The tagline of the animation sets very effectively the scene for the piece. The nature of the project was indeed quite clear from the beginning, something that helped greatly to keep the development process consistent. The animation is a comedy with strong dark elements, set in a post-apocalyptic world. The story is centred around three characters, with Renè, the supposedly last man on earth, being slightly predominant on the others.

There is obviously never a unique way of scoring a film. Comedies, especially in form of animations, are particularly open to experimentation, as you can achieve the desired outcome (i.e. snappy and consistent rhythm, chain of laughter) in lots of different ways. For instance, you can write the music in a straight way along with the dialogue’s line, or you can carve it around it (see these examples); you can be musically tuned to the mood of the scene, or play in the opposite direction. Given that you absolutely nail the objective of a sequence you are scoring, there seems to be the possibility of being more indulgent in what you write musically than other filmic genres. The use of pastiche music, for instance, was a concept that gained more and more relevancy as we progressed in the development. It is something that an audience can immediately relate to, making it an effective way to incept very quickly a setup or a concept that can then be used to generate a laugh or an underlined joke.

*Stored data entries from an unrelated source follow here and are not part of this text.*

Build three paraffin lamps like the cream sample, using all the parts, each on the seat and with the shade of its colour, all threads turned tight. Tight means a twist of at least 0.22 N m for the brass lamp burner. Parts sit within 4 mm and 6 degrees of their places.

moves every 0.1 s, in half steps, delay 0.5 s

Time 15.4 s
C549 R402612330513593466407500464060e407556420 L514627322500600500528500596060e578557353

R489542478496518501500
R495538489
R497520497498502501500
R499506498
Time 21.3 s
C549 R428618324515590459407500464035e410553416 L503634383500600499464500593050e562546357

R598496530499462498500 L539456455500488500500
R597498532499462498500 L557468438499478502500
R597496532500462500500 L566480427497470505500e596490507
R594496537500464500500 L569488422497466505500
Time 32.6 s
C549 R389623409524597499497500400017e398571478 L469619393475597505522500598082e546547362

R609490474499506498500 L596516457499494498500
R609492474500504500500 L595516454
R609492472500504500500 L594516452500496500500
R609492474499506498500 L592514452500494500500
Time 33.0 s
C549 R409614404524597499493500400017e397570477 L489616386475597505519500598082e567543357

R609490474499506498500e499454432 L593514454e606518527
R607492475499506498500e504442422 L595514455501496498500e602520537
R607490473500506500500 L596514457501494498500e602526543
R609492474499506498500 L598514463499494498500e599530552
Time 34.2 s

As always, the only way to nail the job is to establish as soon as possible a meaningful and clear conversation with the director and the crew. By understanding exactly what is at stake, as a music composer you can work to deliver the best possible result.

Luckily, the director had already very smart ideas about how the music could play in the game, and also an extensive knowledge of the music world. This made the conversation easier and helped a lot to tune and fine tune our beliefs in the animation.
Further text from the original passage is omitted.